It seemed to be a very quiet week inside the Federal Reserve.
The securities portfolio registered no significant changes and the reserve balances with Federal Reserve Banks hardly changed.
In the latest banking week, the new, higher effective Federal Funds rate rose, reflecting the latest decision of the Federal Open Market Committee.
The effective Federal Funds rate is now 4.58 percent. The “steps” keep growing.
The next FOMC meeting is scheduled for March 21 and 22.
Market expectations are for another 25 basis point rise in the Fed’s policy rate of interest.
The proxy for excess reserves in the commercial banking system, the line item on the Fed’s balance sheet, Reserve Balances with Federal Reserve Banks, hardly changed this past week.
But, since the middle of March 2022, the time when the Federal Reserve really began the fight against inflation, the “excess reserves” in the commercial banking system have fallen by about $860.0 billion.
Note, however, that commercial banks still retain more than $3.0 trillion in these “excess reserves.”
Commercial banks still have a lot of ammunition if they want to make loans to the private sector.

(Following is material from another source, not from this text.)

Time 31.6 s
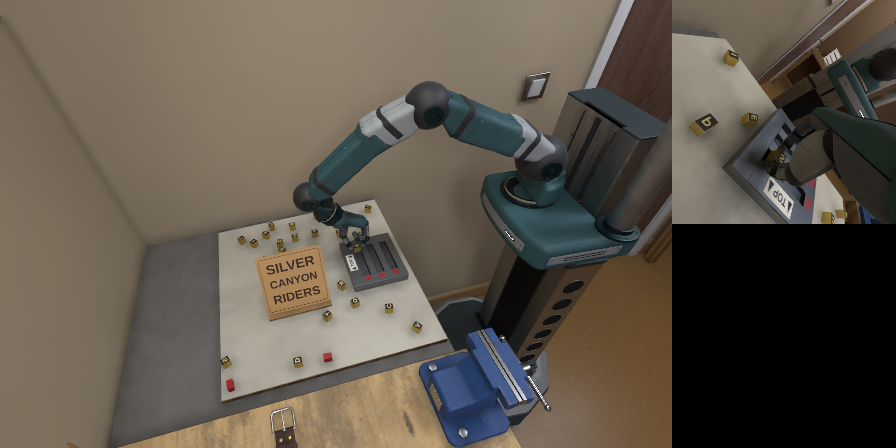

And, there is some indication that banks are making plenty of loans as the Federal Reserve continues to try and tighten up on monetary policy.

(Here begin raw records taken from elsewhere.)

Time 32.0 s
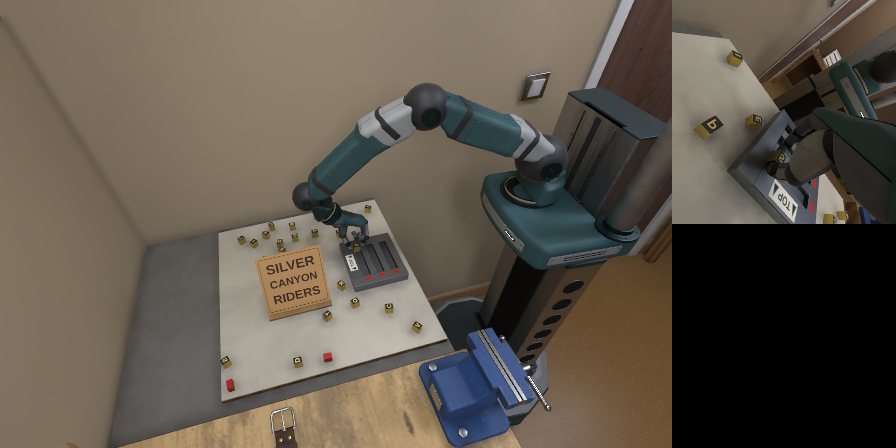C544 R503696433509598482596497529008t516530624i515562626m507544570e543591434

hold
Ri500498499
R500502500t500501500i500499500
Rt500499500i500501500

The main tool the Federal Reserve is using to constrain the banking system is the reduction in the amount of securities the Fed is holding in its securities portfolio.
The center of the Fed’s program of quantitative tightening is the securities portfolio of the Federal Reserve. Since March 16, 2022, when the Federal Reserve began this program of quantitative tightening, the securities portfolio has been reduced by almost $510.0 billion.

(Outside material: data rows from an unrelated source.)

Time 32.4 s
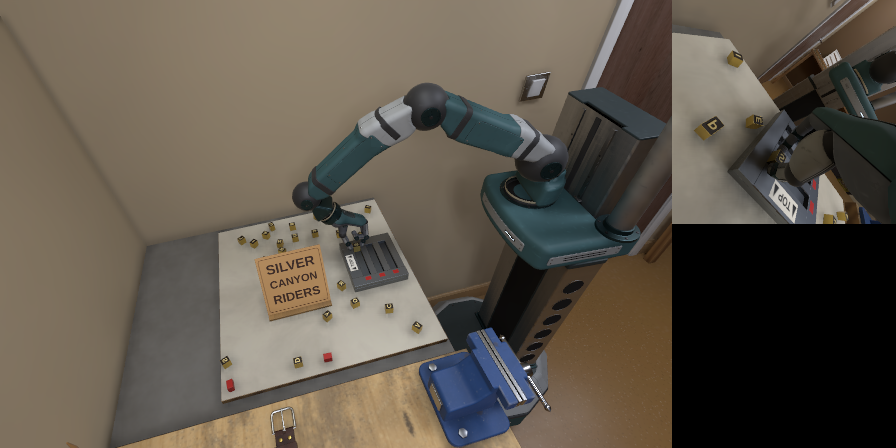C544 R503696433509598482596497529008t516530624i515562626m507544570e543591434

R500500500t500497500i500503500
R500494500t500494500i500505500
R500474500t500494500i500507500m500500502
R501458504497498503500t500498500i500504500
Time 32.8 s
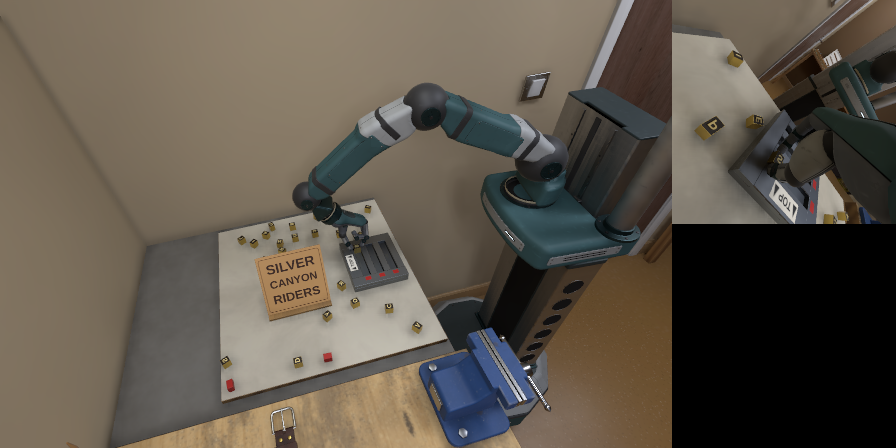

In earlier discussions, Federal Reserve officials have indicated that they would like to reduce the securities portfolio this round by about $1.5 trillion, sometime in early 2024.
Whether or not they will accomplish this goal remains to be seen.
This is the picture of the Fed’s progress in reducing its securities portfolio.
The steady reduction in the securities portfolio is the essence of the quantitative tightening program. The securities portfolio declines in a relatively steady pace.
The question that dominates discussion about what the Federal Reserve is doing is about how long the Fed will continue to “stay on course” with this quantitative tightening program.
Many investors are betting that the Fed will “pivot” away from this policy stance in the near future.
Of course, we don’t know the answer to this particular question at this specific time.
But, the key to the policy is whether or not the Fed continues to allow securities to run out of its portfolio. The key, I will argue, is not about how high the Fed will raise the effective Federal Funds rate.
So, smart investors, I believe, should keep their eyes on how the Fed is managing its securities portfolio, not the specific level of the effective Federal Funds rate.
For now, it appears as if the Fed will just continue on, continuing on.
But, watch the weekly February numbers. Keep track of just what the Fed is doing with its balance sheet.